Alabama hired another football coach this week, another white football coach, just like the previous 300-plus white football coaches in the history of the SEC (Segregation and Exclusionist Confederacy). Never in the 70-year existence of the league has a black head football coach been hired.

There was once a head football coach in the SEC named Jack Crowe, but it’s Jim Crow whose name still lives on in the league’s Old South hiring practices. And I guess we shouldn’t be surprised that Trent Lott and Strom Thurmond both represent SEC states.

“It’s 2003,” said Reggie Williams, the Disney Sports Executive who was recently named to Sports Illustrated’s list of most influential minorities in sports. ” . . . The SEC is way past due.”

Granted, the ratio of black head coaches in all Division I-A college football — four out of 117 — is horrible, but the SEC is easily the most abysmal of all.

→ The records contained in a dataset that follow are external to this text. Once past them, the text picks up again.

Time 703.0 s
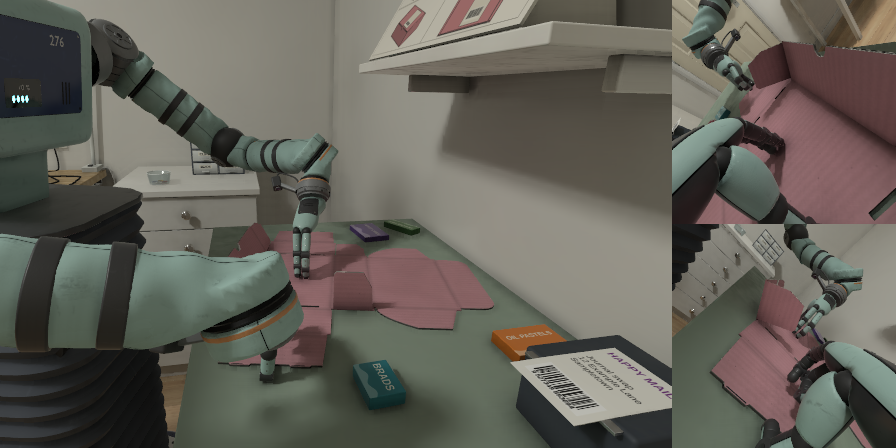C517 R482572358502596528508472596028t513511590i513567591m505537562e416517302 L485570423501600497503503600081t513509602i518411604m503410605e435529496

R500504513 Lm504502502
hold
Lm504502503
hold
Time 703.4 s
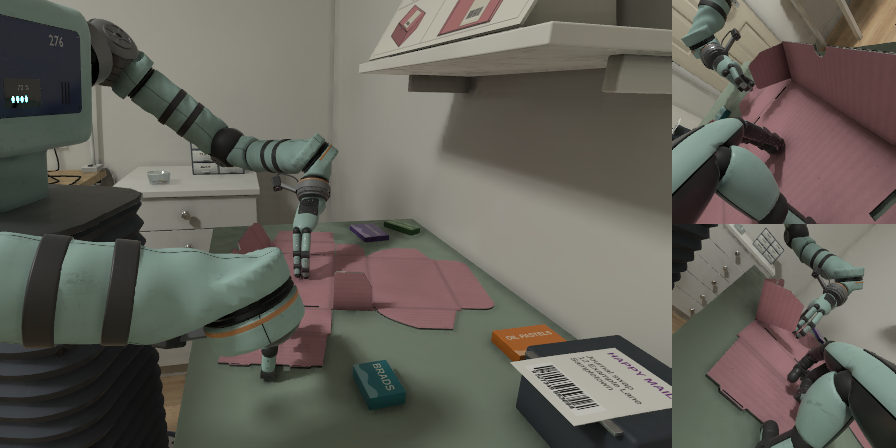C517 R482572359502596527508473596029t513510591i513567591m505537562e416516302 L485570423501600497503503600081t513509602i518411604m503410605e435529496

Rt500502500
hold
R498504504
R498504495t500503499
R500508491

Every other major conference has at least one black head coach in their histories and most have more than one.

And please spare us the rhetoric about the paucity of qualified black candidates. Obviously, there haven’t been a whole lot of qualified white candidates either. Seven of the past 15 head coaches hired by the SEC had no Division I-A head-coaching experience. Doug Williams, the head coach at Grambling, was passed over at Kentucky a few months ago so the Wildcats could hire Rich Brooks, who’d been out of football for the past two years.

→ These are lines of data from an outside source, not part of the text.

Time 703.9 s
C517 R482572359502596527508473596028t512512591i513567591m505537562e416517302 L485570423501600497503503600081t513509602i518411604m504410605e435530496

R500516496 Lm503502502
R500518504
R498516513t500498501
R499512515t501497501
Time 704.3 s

But what’s happened at Alabama is even more shameful. The Crimson Tide actually passed over an arguably more qualified black candidate in Sylvester Croom so they could offer the job to Mike Shula. Yes, the same Mike Shula who was a journeyman QB at Alabama and was fired as Tampa Bay’s offensive coordinator three years ago before being hired as the Miami Dolphins’ quarterback coach. To sum up Shula’s coaching credentials, he is the man most responsible for developing Trent Dilfer and Jay Fiedler.

Croom actually grew up in Tuscaloosa. He was an All-America center for Bear Bryant. He coached under Bryant at Alabama for a decade and has been in the NFL since 1986 as an offensive coordinator and currently as the running backs coach of the Green Bay Packers.

“I’m disappointed Sylvester Croom was not hired, but I’m not surprised,” said Floyd Keith, executive director of the Black Coaches Assn. “The statistics in the SEC speak for themselves.”

This was a chance for the state of Alabama to be perceived as progressive instead of oppressive. Hiring Croom would have put the Crimson Tide on the front page for breaking ground instead of breaking rules.

But once again, Alabama has proved it is still living in the 1960s. They have hired cheaters, drunks and philanderers to coach the Crimson Tide. They just won’t hire a black man.